You are given a 0-indexed string s along with a list of queries. Each query is represented by a pair of indices [li, ri], which specifies a substring of s starting at index li and ending at index ri. For each substring derived from a query, your task is to calculate the number of same-end substrings contained within it.

A substring qualifies as a same-end substring if the first and last characters of the substring are identical. You need to return an array where each element represents the count of same-end substrings for the corresponding query.

Examples

Example 1

Input:

s = "abcaab", queries = [[0,0],[1,4],[2,5],[0,5]]

Output:

[1,5,5,10]

Explanation:

1st query: s[0..0] = "a"
- Same-end substrings: ["a"]
→ Count = 1

2nd query: s[1..4] = "bcaa"
- Same-end substrings: ["b", "c", "a", "a", "aa"]
→ Count = 5

3rd query: s[2..5] = "caab"
- Same-end substrings: ["c", "a", "a", "b", "aa"]
→ Count = 5

4th query: s[0..5] = "abcaab"
- Same-end substrings: ["a", "b", "c", "a", "a", "b", "aa", "aa", "aba", "abcaab"]
→ Count = 10

Example 2

Input:

s = "abcd", queries = [[0,3]]

Output:

[4]

Explanation:

Query: s[0..3] = "abcd"
- Same-end substrings: ["a", "b", "c", "d"]
→ Count = 4

Constraints

  • 2 <= s.length <= 3 * 10^4
  • s consists only of lowercase English letters.
  • 1 <= queries.length <= 3 * 10^4
  • queries[i] = [li, ri]
  • 0 <= li <= ri < s.length

Approach and Intuition

To compute the number of same-end substrings for each query efficiently, consider the following:

  1. Observation: A substring is considered a same-end substring if its first and last characters are the same.
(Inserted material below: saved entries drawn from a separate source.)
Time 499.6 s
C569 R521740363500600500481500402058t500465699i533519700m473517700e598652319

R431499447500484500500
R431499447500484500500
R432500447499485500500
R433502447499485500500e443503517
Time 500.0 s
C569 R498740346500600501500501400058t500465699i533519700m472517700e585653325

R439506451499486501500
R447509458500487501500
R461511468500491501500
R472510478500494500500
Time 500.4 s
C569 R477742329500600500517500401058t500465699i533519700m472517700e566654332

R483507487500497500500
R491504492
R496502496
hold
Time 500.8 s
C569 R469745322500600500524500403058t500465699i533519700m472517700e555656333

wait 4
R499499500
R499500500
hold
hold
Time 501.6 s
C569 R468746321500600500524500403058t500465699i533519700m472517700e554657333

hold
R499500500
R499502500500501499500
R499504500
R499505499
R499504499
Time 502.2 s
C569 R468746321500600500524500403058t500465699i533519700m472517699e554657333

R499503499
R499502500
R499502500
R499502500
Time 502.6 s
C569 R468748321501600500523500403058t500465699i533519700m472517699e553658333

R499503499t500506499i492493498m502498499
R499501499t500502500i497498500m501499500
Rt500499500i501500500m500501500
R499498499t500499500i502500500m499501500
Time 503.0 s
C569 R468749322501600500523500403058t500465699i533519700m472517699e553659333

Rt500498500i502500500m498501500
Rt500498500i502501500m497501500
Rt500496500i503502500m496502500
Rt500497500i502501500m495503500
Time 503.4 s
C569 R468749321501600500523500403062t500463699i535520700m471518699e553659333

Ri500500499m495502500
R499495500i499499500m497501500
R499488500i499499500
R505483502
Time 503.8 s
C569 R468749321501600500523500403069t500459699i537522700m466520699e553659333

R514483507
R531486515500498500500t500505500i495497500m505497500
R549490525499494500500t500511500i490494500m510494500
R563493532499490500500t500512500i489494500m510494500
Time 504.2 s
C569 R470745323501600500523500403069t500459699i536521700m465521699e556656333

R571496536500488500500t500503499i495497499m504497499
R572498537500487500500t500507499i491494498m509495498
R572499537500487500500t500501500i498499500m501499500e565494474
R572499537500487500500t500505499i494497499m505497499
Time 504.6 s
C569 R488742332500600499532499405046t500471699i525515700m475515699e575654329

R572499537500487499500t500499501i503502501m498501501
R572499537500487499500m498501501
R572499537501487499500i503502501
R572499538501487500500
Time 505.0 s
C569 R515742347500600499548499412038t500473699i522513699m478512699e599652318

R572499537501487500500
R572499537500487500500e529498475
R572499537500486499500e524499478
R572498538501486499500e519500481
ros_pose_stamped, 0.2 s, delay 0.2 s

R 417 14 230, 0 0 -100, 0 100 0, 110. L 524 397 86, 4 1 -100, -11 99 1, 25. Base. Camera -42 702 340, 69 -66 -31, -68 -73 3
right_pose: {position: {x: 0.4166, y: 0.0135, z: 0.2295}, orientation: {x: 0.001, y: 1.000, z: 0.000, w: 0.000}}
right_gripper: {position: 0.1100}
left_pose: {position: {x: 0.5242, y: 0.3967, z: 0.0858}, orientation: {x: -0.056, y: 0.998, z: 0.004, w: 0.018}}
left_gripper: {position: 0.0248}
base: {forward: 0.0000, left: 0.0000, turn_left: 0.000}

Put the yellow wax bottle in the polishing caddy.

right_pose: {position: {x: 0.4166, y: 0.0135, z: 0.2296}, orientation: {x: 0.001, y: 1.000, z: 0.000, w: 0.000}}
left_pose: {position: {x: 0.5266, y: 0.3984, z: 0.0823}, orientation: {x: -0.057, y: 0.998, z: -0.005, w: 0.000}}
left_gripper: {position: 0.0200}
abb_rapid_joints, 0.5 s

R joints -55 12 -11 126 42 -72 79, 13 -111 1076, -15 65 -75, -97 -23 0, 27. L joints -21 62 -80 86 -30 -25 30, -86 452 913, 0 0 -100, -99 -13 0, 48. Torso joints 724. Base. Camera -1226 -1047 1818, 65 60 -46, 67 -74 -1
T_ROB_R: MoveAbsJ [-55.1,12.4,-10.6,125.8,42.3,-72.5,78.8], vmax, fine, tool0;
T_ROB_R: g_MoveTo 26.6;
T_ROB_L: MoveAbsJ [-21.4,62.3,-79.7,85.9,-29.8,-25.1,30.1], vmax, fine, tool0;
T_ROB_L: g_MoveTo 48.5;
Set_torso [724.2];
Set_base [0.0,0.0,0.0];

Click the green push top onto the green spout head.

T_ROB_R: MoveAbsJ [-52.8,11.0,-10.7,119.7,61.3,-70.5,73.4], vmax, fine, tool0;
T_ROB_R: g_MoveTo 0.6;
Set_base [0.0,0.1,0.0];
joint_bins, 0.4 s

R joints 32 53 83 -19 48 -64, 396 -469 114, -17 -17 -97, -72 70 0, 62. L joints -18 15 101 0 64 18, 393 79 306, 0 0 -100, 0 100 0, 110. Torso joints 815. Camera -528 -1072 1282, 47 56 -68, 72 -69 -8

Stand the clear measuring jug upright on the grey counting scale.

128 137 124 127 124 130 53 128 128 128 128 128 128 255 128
Every single character is trivially a valid same-end substring.

  2. Brute Force Approach: For each query:

    • Extract the substring.
    • Enumerate all possible substrings within that range.
    • Count those whose first and last character match.

    However, this brute-force approach is too slow due to the high limits in constraints.

  3. Optimized Strategy:

    • Preprocess the string with prefix frequency counts for each character.

    • For a given query substring, count how many times each character appears.

    • For each character ch appearing k times in the substring, it can form:

      • k single-character substrings
      • k choose 2 = k * (k - 1) / 2 multi-length substrings with same start and end.

    • So the total number of same-end substrings contributed by ch is: k + (k * (k - 1)) / 2

    This approach ensures O(1) query time after O(n) preprocessing per character.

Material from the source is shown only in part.